Helyszín címkék:
From a heavy industry centre to an ethnographic curiosity – The history of the miller’s wafers of Borsodnádasd
Méhész Zsuzsa
Two worlds in the valley in Borsod
Borsodnádasd lies in the deep embrace of the mountains: so much so that the sun only shines into the valley at certain hours of the day. Some of the houses almost overlook the hillside or the two lakes, and the inhabitants know the forest mushrooms and the roaring deer like someone knows the tinkling of the sixth tram in Budapest. Life in the simple village changed when coal was found in the area and a mine was opened – but the mine needed miners, too. Around here, people kept animals and used the land-pastures that they had carved out of the mountains. So there was nothing else left to do: mine engineers and other workers were lured here from the mining towns in the Highlands, and later, in 1864, the high-quality lignite led to the establishment of the steelworks, the Plate Factory, which provided work for thousands of people in the area.
In the centre of the town, not only a huge industrial plant grew out of the ground: for the skilled city workforce attracted here, entire streets, an officers’ casino, a cinema, a tennis court, a restaurant, a library were built, two orchestras and a drama club were formed, and a steam train ran several times a day over the rails, and in winter, on the ice of the frozen lakes, a certain Miklós Neuwirth maintained a skating rink that made the townspeople weep with envy: the arts and sports scene was bustling. The barrier dividing Borsodnádasd also separated two separate worlds: the former peasant and rich farmer houses of the village core from the “colonies” of the new settlers. While the former were associated with cultivated-ploughed-irrigated areas and stables, the latter were typically associated with flower gardens. While in the village, there was a loom placed in the room, in the colony, there was a piano. Despite the differences in lifestyle and values, everyone was connected by the factory, as the place of work was called by the people who lived here.
Round or rolled wafer
A few decades ago, homemade miller’s wafers were considered a special sweet delicacy. They were paper-thin, round or cigar-shaped wafers made on individually patterned “baking irons”, then wrapped in paper and very carefully transported as decorated Easter eggs. No two round “irons” are alike: their engraved pattern is linked to family-specific traditions, which also appears on the miller’s wafers. Some of them are decorated with flowers, inscriptions or even a plane, indicating that the owner of the iron has managed to travel far and wide. The baking irons then became a family tradition, like the recipe and the science of baking: the finished wafers were crisp, crumbly, melting in your mouth, lightweight and sweet. Moreover, also unique and specific to the family.

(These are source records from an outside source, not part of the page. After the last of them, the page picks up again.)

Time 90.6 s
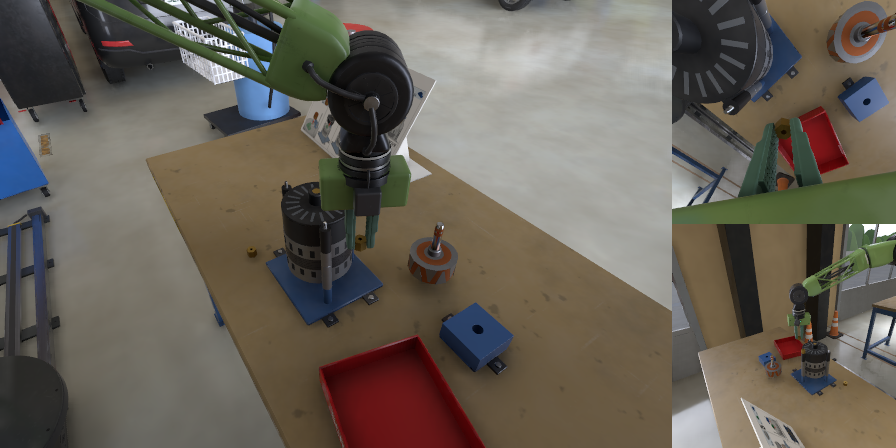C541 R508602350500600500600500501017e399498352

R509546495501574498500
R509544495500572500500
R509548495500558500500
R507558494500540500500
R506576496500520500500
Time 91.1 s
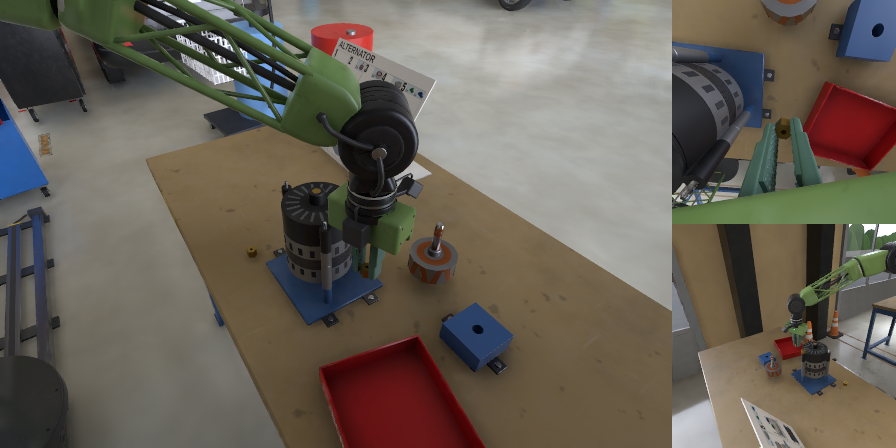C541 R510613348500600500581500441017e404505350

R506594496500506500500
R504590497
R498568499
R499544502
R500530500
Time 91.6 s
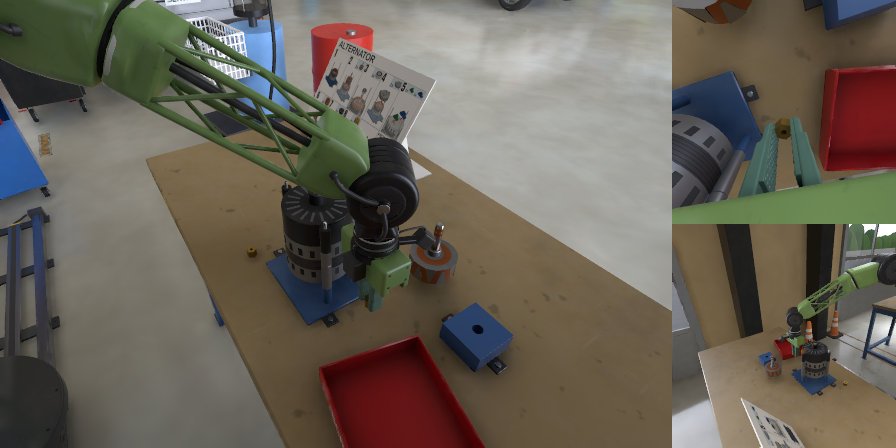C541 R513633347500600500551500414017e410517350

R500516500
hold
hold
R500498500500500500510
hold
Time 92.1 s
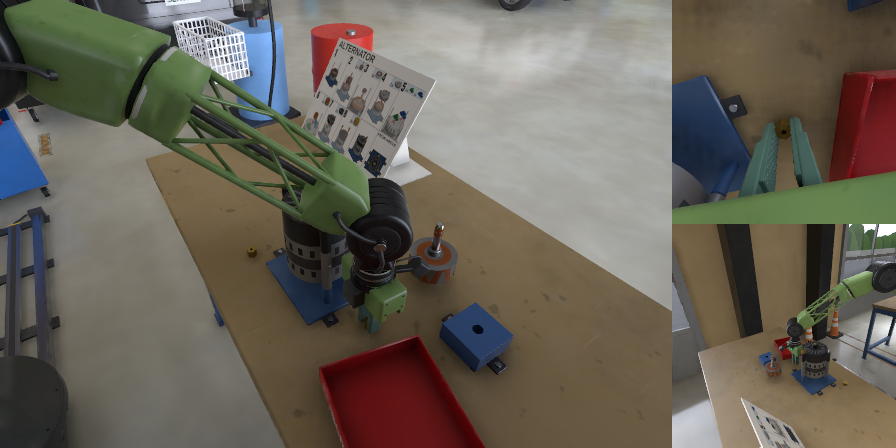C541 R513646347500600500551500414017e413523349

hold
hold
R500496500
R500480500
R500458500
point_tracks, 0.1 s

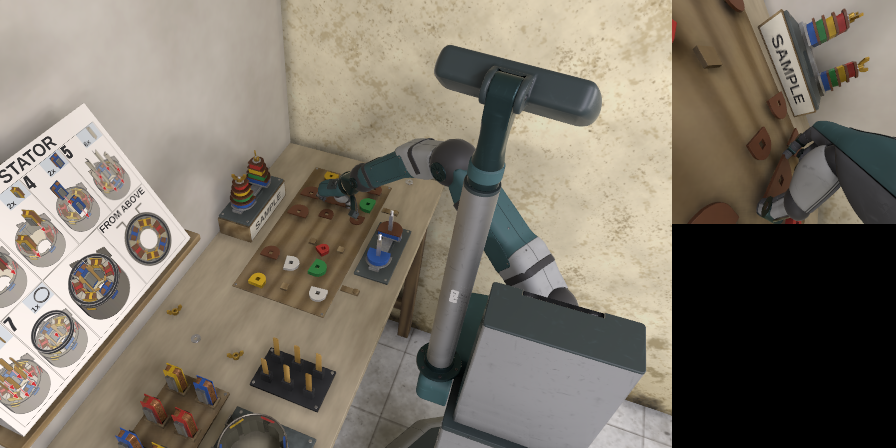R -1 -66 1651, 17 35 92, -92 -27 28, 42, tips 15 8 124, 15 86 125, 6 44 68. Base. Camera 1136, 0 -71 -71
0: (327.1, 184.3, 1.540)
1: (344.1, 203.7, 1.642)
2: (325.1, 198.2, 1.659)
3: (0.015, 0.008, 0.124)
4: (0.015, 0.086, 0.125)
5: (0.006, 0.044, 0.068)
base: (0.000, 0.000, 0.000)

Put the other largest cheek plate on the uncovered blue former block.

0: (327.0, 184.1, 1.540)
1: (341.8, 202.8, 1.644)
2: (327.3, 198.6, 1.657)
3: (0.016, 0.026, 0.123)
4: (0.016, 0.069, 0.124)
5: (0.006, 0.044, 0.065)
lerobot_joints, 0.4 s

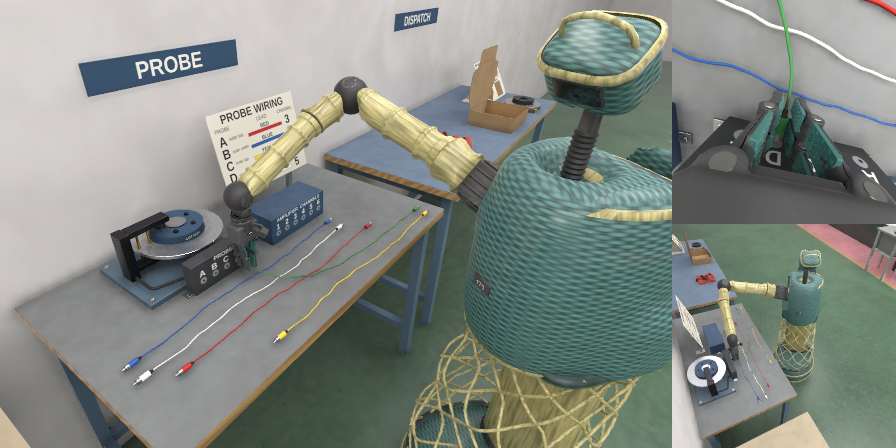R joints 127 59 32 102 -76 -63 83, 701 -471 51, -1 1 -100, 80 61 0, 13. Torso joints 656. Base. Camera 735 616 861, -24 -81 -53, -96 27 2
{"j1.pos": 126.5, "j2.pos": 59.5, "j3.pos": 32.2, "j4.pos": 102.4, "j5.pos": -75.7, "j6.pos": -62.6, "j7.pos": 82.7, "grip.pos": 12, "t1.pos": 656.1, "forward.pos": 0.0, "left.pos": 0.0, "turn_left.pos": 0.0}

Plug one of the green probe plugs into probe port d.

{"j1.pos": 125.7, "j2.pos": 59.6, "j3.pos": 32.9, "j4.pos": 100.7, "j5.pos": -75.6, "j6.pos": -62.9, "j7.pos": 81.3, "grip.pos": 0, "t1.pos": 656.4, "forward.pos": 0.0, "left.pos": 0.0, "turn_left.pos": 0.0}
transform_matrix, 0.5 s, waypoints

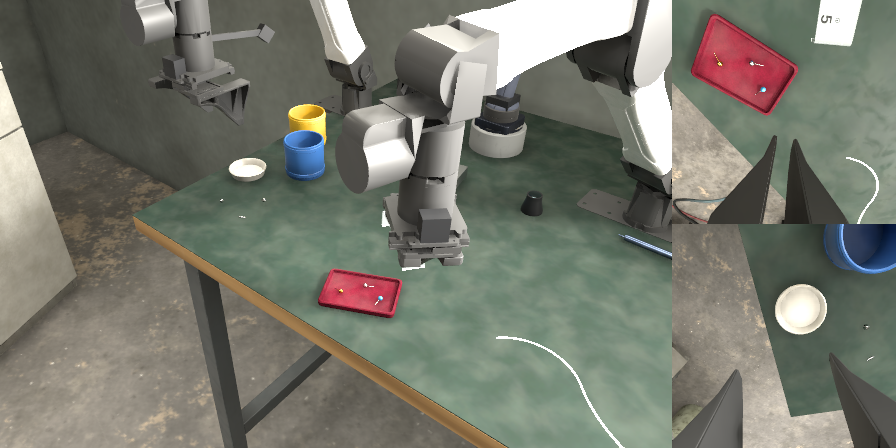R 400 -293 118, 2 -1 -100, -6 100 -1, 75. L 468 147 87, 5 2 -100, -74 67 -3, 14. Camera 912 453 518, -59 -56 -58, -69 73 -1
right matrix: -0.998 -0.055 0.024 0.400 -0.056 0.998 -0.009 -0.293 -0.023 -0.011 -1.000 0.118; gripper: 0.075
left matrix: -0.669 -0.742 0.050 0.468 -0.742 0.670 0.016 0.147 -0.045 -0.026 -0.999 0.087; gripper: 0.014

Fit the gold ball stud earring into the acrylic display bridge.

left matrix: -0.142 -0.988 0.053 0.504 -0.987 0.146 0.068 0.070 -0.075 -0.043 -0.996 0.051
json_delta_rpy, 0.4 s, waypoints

At weddings and special occasions, the irons were immediately brought out, and the women of Nádasd poured out the extremely fast-consumed delicacy without error or waste, which, according to legend, was once offered by the millers’ wives to the farmers waiting for their grain to be ground in the mill.

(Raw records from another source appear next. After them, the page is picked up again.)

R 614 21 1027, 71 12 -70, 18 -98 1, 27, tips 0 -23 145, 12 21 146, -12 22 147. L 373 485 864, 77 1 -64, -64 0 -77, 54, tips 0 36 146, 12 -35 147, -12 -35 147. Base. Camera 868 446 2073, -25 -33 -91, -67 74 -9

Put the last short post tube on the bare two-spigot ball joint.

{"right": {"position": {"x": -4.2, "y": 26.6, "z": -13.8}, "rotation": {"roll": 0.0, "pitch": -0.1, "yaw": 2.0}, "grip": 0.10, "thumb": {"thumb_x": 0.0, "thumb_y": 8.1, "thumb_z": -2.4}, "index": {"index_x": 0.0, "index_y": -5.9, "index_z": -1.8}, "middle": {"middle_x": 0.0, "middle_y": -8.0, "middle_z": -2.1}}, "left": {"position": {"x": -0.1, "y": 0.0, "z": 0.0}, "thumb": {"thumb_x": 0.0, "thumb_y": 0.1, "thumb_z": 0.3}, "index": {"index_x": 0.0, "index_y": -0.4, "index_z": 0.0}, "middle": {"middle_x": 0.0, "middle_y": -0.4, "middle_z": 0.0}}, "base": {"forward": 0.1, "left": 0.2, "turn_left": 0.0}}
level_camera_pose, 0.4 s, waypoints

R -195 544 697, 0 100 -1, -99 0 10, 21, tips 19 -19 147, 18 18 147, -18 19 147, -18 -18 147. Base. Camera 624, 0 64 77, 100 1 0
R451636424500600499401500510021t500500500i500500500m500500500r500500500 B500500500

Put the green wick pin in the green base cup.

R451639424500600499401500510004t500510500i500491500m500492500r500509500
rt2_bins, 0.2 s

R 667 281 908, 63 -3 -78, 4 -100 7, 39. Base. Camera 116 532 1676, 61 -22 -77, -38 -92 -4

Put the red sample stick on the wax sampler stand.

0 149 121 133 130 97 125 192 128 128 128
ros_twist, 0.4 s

Coming from far away, becoming local
The custom of making wafers originated in Germany or the German Lowlands, with traces in Hungary dating back to the Renaissance era, but it may also have been brought directly from far away by the German-speaking people with German traditions of the Highlands who settled there. It seems that teaching singing in Borsodnádasd is also a vocation as a local historian. The tradition of making miller’s wafers was started by the former singing teacher of the local school, Dr. Pál Nemcsik, who found 126 baking irons in the seventies. Later, Tibor Sági, who inherited both positions, undertook to preserve for posterity the history of the baking irons and the slowly fading miller’s wafers, which had begun to fall into oblivion and were placed at that time in attics and chambers. Tibor also came from further afield and became a local – like the subject he researched and represented. He reopened the Local History Collection, which had been dismantled several times, and wrote books and articles on the tradition and patterns of the miller’s wafer and baking irons. But he did not only live for the theoretical work: the somewhat forgotten tradition was given a new impetus: old recipes were found and the baking irons were made to glow: a festival was organised around them and they were presented in many parts of the country, including also the Szentendre Skanzen.
New impetus
The Plate Factory did not only mean just livelihood: it was part of life. Its closure has not only put people out of work, but has also destroyed a crucial part of their existence. In the middle of the village, all that remains of the once booming, ever-expanding factory are sad, abandoned ruins – and a reminder of better times. But not only the old baking irons, once made in the factory as a “side job”, have been preserved: the people of Nádasd now also make miller’s wafers in the local small factory on “large scale”. The old tradition creates community, the factory creates jobs, and the miller’s wafer gives something important back to the locals: real value, a piece of the past. And we just love it because it’s special. Especially if you also know the story behind it.